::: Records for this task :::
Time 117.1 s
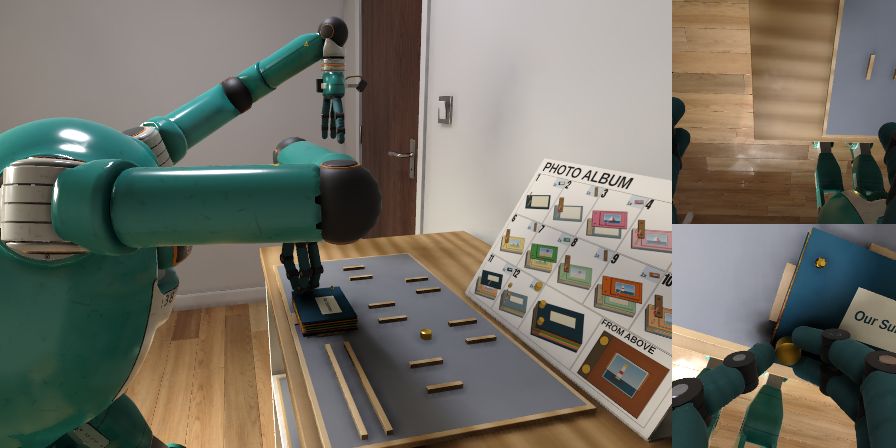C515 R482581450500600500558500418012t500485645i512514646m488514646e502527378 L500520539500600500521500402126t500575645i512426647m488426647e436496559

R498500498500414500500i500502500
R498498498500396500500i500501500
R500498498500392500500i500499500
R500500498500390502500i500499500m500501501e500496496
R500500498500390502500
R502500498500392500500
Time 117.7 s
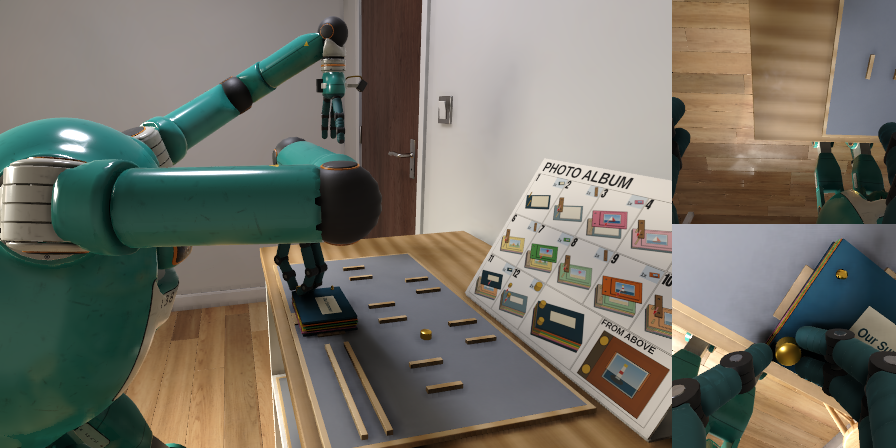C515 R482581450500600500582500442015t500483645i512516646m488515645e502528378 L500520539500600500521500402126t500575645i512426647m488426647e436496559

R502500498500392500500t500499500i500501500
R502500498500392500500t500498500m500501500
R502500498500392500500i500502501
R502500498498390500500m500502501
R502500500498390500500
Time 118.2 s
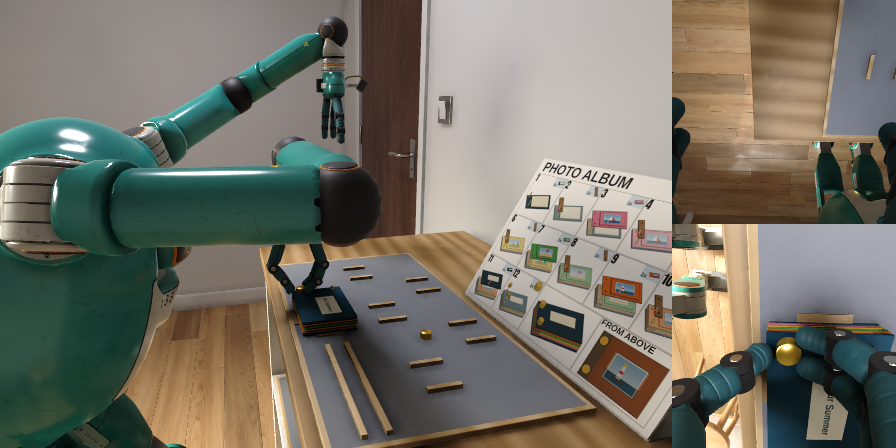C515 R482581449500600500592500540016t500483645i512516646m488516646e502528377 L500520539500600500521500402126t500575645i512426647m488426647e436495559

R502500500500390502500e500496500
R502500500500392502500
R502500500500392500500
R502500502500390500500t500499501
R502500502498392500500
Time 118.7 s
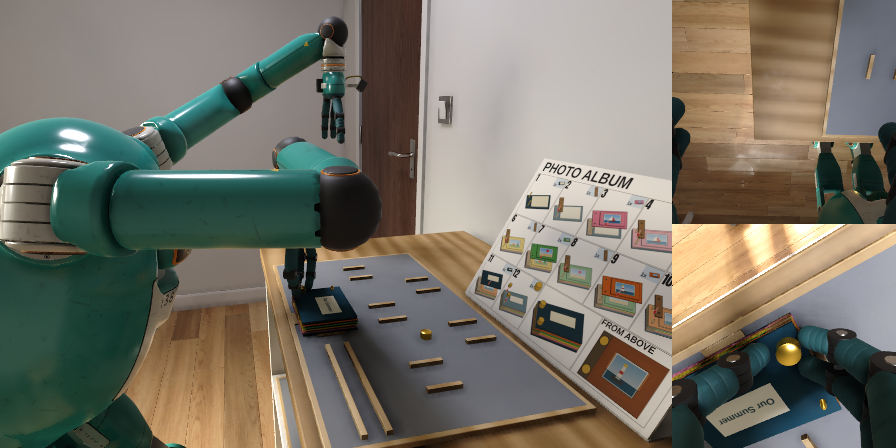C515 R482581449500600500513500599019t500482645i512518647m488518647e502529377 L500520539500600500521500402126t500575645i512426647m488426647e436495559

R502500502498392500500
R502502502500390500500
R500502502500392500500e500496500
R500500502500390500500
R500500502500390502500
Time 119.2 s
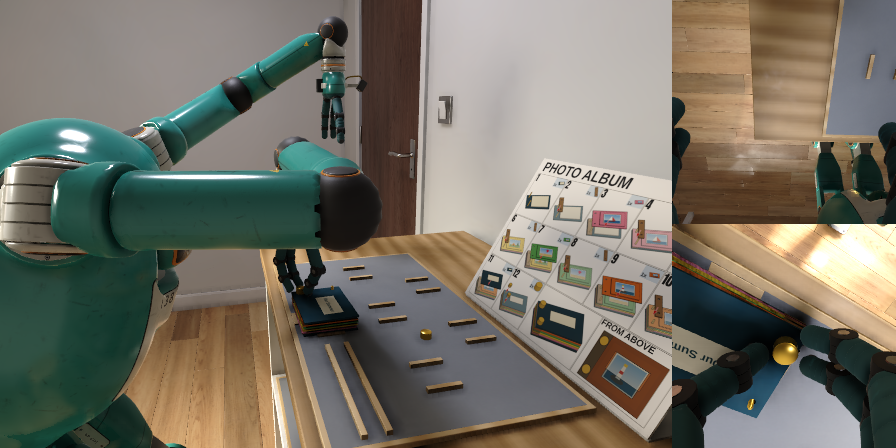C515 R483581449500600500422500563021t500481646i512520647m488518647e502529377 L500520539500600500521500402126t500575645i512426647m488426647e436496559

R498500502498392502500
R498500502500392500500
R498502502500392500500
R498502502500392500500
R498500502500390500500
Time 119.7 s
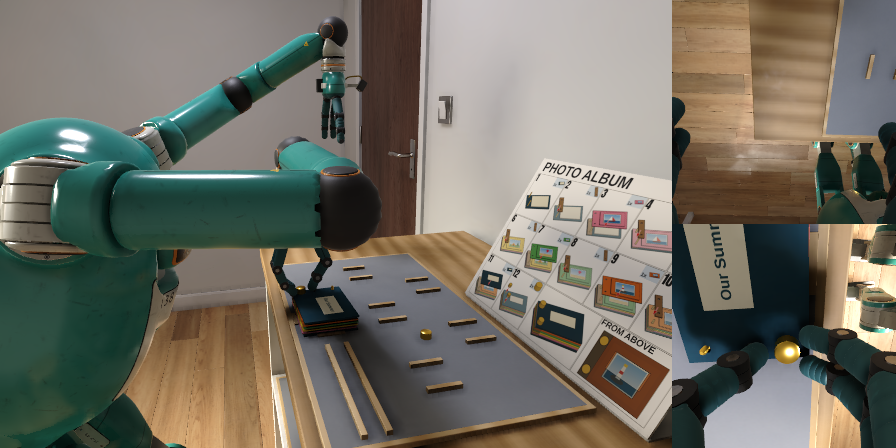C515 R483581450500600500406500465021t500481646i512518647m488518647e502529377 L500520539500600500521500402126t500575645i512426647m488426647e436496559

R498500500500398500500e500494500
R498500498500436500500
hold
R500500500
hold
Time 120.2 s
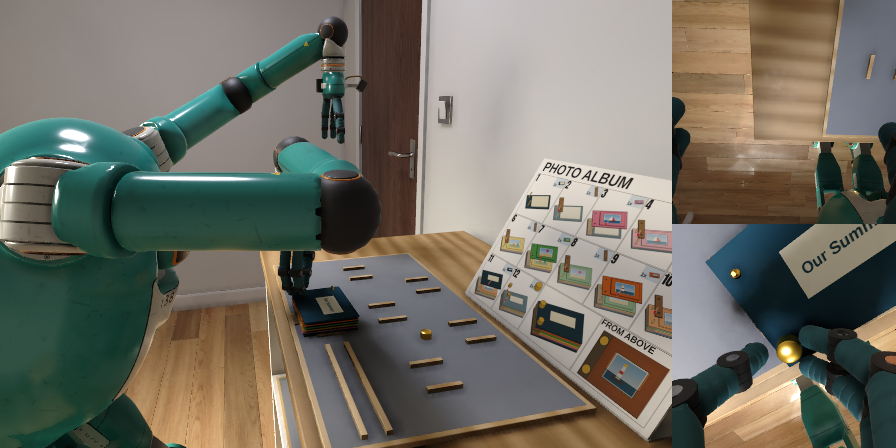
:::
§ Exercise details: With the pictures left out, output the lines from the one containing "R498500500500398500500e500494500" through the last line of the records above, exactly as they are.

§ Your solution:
R498500500500398500500e500494500
R498500498500436500500
hold
R500500500
hold
Time 120.2 s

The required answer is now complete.